Consider blind Bartimaeus, he threw off his identity (that blind persons cloak/coat) before running up to Jesus, because that's who he was "blind Bartimaeus" but he was ready to be someone else.
You can heal, it's just changing your mind and habits that might be hard, especially if you're commited to thinking and living to pain in your mind.
I remember when i was sick i pretty much went through the same things you did, asking for prayer nothing happened,prayed for myself nothing again. Tried to make myself extra righteous and clean and noble but nope, tried sinning extra hard to get Gods attention but nope again. I honestly felt abandoned and like the lyrics to the song called God is a Strangely Absent Father by Assemblage 23.

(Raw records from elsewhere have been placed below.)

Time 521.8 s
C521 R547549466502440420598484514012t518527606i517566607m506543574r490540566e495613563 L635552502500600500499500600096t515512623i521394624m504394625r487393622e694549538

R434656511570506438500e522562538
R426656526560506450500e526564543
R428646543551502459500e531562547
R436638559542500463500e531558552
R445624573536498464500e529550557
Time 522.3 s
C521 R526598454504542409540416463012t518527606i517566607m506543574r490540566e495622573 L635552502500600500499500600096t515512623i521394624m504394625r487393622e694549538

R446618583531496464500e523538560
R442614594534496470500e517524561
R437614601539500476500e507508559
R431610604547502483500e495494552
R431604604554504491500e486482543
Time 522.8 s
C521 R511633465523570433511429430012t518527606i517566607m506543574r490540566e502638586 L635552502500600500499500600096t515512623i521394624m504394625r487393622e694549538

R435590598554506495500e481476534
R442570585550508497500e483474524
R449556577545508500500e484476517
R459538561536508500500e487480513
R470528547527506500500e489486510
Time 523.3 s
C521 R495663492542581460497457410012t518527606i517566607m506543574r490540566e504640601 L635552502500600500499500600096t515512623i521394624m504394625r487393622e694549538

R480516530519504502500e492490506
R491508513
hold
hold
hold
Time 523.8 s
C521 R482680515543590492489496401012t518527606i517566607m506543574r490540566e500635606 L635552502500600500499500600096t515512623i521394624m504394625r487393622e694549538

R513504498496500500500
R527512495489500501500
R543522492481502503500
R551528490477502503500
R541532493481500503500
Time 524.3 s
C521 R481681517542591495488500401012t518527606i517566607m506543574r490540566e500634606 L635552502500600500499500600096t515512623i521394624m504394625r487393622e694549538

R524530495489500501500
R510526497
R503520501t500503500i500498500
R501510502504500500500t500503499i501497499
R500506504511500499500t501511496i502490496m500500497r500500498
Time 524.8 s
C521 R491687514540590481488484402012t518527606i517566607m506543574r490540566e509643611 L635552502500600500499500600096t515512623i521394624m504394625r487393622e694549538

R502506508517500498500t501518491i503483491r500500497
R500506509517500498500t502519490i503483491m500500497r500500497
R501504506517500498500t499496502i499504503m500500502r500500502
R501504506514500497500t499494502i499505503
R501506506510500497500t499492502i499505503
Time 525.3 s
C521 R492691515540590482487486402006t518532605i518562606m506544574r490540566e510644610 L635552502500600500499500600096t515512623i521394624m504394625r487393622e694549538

For some reason i just got it in my mind to just imagine living healed and simulating it day by day, to be honest it seemed like idiotic pretending and i did it obediently but sarcastically for 3 days before i started to notice subtle changes, not in the physical but in my spirit or something. Slowly the thoughts became more and more acceptable and when i was healed on the 5th day i almost didn't recognize it.
Hebrews 11 1 says that faith is the substance of things hoped for the evidence of things not seen. Faith in a nutshell is your imagination or at best it's using your imagination/mind which is unseen as it's foundation. Hebrews 11:6 But without faith
it is impossible to please
him: for he that cometh to God must believe that he is, and
that he is a rewarder of them that diligently seek him. ....I took that as to work on my mind first and then He can fill in the gaps, and He did. It's like if i can conform myself/mind and life to the truth of your healing i'll be able to better accept/recieve it because praying over and over again just wasn't working.